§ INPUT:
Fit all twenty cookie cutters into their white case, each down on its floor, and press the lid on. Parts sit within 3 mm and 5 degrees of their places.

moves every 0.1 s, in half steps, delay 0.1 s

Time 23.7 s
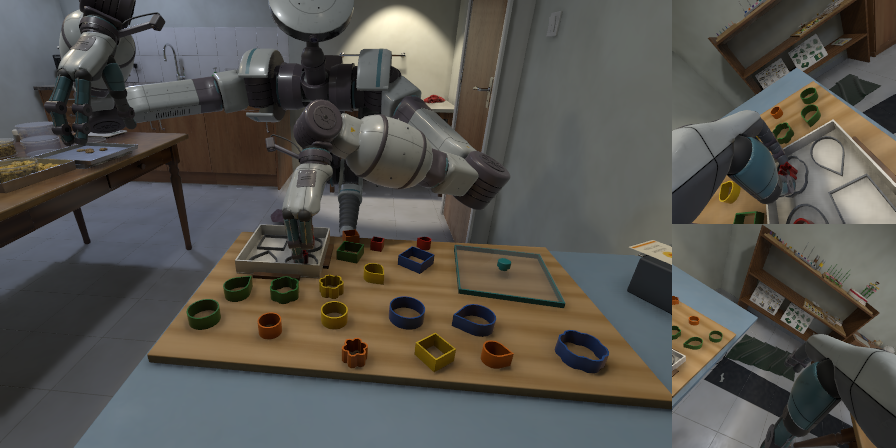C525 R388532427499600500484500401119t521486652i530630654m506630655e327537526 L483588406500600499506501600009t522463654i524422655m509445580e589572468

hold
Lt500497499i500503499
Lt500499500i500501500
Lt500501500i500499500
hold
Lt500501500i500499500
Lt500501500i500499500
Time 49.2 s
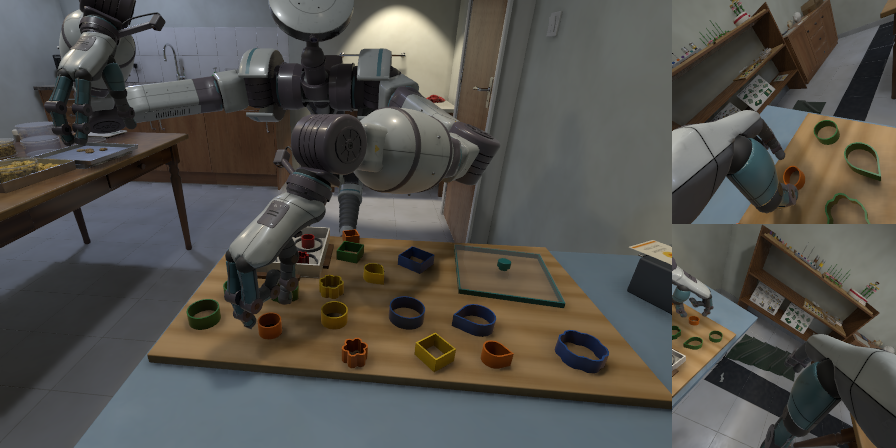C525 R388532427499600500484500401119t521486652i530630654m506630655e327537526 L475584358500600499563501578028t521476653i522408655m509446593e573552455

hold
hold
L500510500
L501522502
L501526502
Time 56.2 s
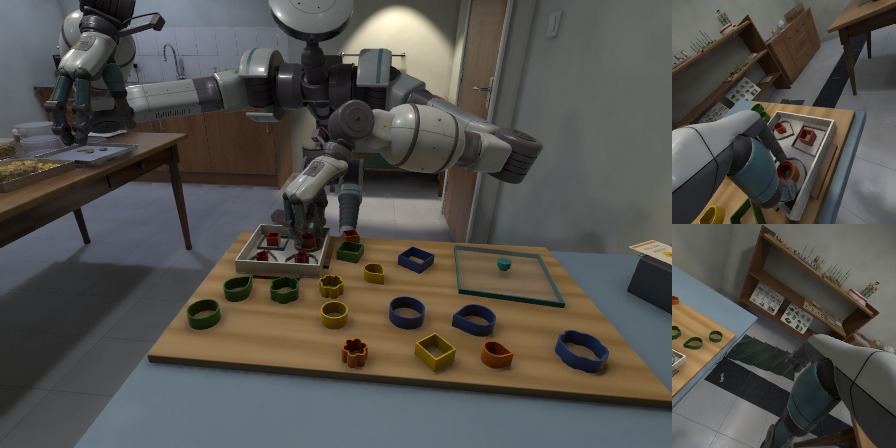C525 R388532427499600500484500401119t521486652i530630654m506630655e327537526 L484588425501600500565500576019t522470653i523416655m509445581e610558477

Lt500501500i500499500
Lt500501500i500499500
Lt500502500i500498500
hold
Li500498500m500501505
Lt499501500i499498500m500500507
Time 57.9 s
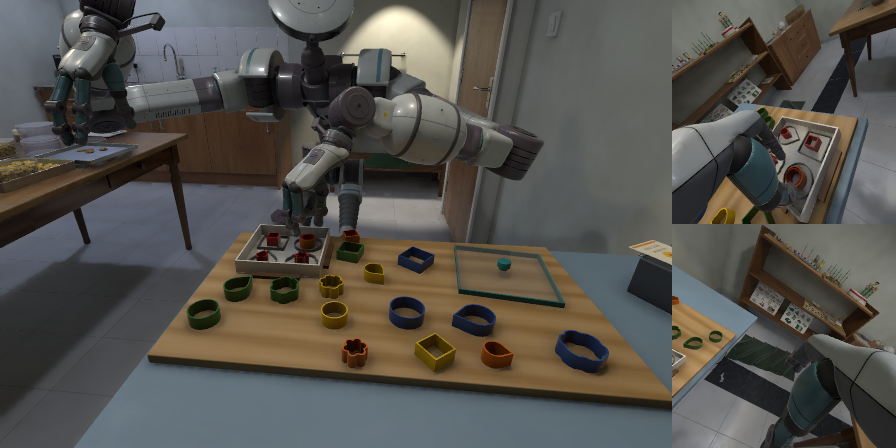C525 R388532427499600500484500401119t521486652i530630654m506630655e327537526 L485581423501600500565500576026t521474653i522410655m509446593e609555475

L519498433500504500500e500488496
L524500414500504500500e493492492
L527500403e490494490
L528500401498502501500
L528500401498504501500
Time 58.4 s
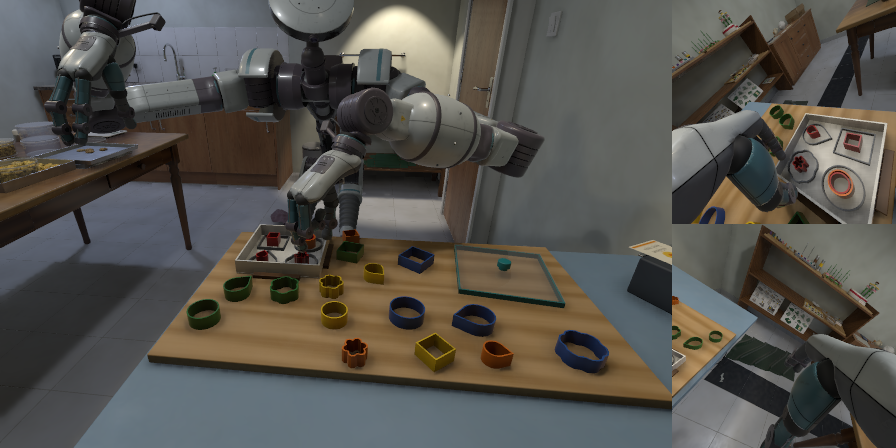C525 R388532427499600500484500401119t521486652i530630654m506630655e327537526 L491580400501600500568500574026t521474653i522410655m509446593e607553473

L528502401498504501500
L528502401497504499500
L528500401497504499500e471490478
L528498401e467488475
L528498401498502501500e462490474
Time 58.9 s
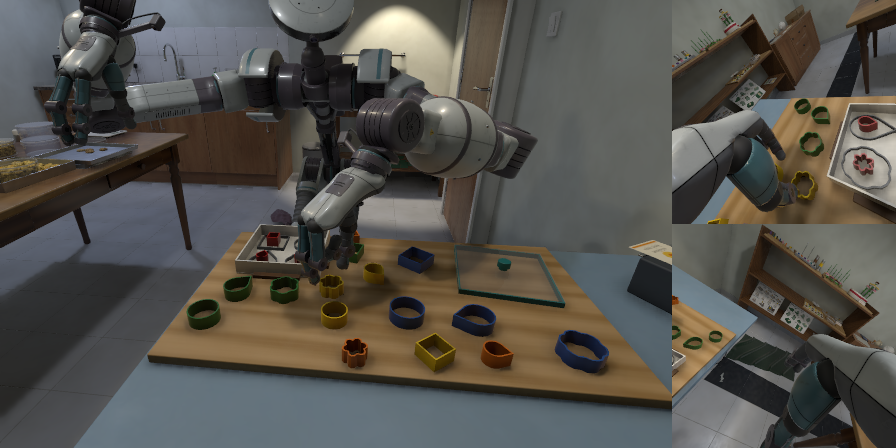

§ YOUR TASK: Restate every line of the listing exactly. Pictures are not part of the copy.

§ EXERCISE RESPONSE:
Fit all twenty cookie cutters into their white case, each down on its floor, and press the lid on. Parts sit within 3 mm and 5 degrees of their places.

moves every 0.1 s, in half steps, delay 0.1 s

Time 23.7 s
C525 R388532427499600500484500401119t521486652i530630654m506630655e327537526 L483588406500600499506501600009t522463654i524422655m509445580e589572468

hold
Lt500497499i500503499
Lt500499500i500501500
Lt500501500i500499500
hold
Lt500501500i500499500
Lt500501500i500499500
Time 49.2 s
C525 R388532427499600500484500401119t521486652i530630654m506630655e327537526 L475584358500600499563501578028t521476653i522408655m509446593e573552455

hold
hold
L500510500
L501522502
L501526502
Time 56.2 s
C525 R388532427499600500484500401119t521486652i530630654m506630655e327537526 L484588425501600500565500576019t522470653i523416655m509445581e610558477

Lt500501500i500499500
Lt500501500i500499500
Lt500502500i500498500
hold
Li500498500m500501505
Lt499501500i499498500m500500507
Time 57.9 s
C525 R388532427499600500484500401119t521486652i530630654m506630655e327537526 L485581423501600500565500576026t521474653i522410655m509446593e609555475

L519498433500504500500e500488496
L524500414500504500500e493492492
L527500403e490494490
L528500401498502501500
L528500401498504501500
Time 58.4 s
C525 R388532427499600500484500401119t521486652i530630654m506630655e327537526 L491580400501600500568500574026t521474653i522410655m509446593e607553473

L528502401498504501500
L528502401497504499500
L528500401497504499500e471490478
L528498401e467488475
L528498401498502501500e462490474
Time 58.9 s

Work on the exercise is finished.